The billionaires give the activists lots of entertainment to distract them from this reality, especially in the form of sideshows, such as Glenn Beck's travesty at the Lincoln Memorial, designed to fan the flames of racial resentment while making Tea Partiers feel holy about it. At other times, the demonization or infantilization of the nation's first black president serves up the same charge of adrenaline to the fearful, angry throngs who seek to blame their troubles on anyone other than the corporatist manipulators in whom they've placed their trust.
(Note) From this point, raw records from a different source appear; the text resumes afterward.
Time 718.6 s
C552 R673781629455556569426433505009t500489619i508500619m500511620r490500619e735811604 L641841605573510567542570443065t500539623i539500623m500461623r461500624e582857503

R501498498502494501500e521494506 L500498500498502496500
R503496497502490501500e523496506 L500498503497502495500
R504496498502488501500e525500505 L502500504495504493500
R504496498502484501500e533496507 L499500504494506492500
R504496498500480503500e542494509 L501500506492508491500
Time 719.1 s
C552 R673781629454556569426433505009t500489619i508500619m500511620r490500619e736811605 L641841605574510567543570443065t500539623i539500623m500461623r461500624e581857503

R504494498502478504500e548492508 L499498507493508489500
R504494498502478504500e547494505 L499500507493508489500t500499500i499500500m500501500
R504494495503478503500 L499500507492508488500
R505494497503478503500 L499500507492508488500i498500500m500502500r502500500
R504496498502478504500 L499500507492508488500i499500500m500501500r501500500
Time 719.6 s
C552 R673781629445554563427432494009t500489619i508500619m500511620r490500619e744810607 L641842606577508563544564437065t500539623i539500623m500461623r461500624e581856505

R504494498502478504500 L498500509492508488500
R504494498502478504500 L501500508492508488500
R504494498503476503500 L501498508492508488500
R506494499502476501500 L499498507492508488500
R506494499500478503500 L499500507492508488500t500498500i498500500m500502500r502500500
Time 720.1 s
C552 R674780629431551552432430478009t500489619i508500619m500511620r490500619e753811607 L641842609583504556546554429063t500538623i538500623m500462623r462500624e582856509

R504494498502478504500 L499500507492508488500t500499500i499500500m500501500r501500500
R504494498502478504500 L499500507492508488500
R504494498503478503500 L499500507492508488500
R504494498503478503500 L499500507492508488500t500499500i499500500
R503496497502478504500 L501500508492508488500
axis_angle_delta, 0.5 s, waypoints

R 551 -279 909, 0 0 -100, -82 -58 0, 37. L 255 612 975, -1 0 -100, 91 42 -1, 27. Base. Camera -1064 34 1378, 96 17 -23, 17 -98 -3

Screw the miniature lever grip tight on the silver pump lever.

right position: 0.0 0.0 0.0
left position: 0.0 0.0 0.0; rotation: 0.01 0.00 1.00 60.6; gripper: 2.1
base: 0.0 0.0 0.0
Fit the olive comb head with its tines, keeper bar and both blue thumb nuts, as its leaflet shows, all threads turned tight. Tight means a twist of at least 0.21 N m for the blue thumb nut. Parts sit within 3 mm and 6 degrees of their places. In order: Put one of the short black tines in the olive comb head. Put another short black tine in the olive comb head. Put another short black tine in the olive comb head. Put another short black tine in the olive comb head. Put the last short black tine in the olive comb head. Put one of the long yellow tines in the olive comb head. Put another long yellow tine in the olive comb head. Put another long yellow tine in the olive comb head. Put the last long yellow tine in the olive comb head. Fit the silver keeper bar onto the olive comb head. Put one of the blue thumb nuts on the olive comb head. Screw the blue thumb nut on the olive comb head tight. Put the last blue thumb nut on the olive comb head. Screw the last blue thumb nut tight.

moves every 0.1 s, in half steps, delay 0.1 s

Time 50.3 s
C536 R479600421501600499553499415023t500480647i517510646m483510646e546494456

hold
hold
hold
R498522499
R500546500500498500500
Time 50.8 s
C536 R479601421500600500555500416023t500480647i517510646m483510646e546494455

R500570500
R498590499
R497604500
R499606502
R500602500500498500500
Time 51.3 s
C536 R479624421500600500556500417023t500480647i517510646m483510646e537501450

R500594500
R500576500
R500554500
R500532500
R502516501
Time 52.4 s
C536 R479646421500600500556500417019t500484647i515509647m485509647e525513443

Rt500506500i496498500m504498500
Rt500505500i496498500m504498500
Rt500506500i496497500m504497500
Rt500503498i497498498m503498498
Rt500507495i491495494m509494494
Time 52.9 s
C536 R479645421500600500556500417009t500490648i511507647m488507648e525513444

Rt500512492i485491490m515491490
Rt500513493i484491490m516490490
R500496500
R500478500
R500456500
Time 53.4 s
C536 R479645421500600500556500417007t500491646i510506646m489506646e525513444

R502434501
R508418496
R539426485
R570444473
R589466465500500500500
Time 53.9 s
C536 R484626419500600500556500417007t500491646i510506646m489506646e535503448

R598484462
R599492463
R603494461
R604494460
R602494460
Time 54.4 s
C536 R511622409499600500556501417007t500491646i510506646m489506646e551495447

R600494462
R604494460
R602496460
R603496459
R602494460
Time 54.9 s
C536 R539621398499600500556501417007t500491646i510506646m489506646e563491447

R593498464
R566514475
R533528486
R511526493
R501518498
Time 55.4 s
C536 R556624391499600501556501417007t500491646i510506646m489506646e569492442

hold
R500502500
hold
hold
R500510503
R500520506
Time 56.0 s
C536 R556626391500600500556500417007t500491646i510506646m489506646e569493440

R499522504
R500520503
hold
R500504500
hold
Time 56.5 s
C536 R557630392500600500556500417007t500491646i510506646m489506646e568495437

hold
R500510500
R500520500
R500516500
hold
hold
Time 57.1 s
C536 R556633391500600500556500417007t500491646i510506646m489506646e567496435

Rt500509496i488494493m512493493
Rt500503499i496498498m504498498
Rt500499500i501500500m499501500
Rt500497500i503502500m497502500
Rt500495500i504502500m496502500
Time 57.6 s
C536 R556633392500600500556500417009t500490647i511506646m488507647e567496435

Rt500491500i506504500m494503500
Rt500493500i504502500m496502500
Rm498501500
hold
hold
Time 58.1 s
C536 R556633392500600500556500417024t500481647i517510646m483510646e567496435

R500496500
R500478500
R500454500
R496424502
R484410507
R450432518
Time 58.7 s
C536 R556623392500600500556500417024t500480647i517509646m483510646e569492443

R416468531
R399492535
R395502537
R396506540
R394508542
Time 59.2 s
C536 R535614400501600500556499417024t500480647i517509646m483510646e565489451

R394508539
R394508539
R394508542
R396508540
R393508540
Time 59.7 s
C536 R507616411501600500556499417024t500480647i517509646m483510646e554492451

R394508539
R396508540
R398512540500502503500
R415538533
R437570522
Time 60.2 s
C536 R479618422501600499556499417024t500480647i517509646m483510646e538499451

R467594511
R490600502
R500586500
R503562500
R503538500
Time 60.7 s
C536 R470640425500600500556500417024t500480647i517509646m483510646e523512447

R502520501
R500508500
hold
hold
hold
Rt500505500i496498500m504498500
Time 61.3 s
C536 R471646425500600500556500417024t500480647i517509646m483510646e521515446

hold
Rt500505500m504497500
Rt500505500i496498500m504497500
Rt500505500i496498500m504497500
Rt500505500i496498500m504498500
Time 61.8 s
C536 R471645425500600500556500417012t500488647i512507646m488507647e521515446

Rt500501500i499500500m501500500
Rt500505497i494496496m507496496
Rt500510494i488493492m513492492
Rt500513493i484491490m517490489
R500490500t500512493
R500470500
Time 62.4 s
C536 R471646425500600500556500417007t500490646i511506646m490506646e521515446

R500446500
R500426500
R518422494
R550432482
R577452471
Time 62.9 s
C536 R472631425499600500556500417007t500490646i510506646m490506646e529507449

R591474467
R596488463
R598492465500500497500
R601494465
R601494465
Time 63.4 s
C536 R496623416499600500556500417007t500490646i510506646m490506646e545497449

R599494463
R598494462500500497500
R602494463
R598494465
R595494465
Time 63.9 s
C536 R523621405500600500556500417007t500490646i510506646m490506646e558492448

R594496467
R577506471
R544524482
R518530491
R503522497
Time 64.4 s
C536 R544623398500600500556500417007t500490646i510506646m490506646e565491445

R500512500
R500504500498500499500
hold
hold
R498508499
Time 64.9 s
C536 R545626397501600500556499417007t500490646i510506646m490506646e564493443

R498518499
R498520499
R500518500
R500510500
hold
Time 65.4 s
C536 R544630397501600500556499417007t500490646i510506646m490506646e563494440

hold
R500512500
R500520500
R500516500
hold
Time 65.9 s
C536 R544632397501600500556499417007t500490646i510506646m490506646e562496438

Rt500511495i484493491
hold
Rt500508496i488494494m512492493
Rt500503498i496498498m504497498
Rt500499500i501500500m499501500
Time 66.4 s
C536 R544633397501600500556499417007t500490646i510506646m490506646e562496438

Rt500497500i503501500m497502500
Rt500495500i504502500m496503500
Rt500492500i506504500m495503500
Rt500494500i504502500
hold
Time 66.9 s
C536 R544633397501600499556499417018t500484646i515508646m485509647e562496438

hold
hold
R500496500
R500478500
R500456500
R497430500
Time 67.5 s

How else to explain the embrace of the billionaires' agenda by the middle-aged, middle-class folks of the Tea Party movement -- the very ones likely to find themselves screwed by it? Here we examine five positions advanced by Tea Party leaders, and what they would mean for Tea Party supporters.

1. Ending Social Security. Rep. Michele Bachmann, doyenne of the congressional Tea Party Caucus, has outlined a plan for an abrupt phase-out of Social Security. Speaking before an audience of Tea Party supporters at the RightOnline conference convened in July, Bachmann referred to Social Security and Medicare as "welfare" that had seen its day. The event was convened in Las Vegas by the Americans For Prosperity Foundation, whose board is chaired by David Koch. There, more than 1,000 Tea Partiers -- the majority of whom are over the age of 45 -- sat in rapt silence as Bachmann outlined a plan to end Social Security for all those who will be under the age of 65 at the time her potential dream Congress enacts the legislation.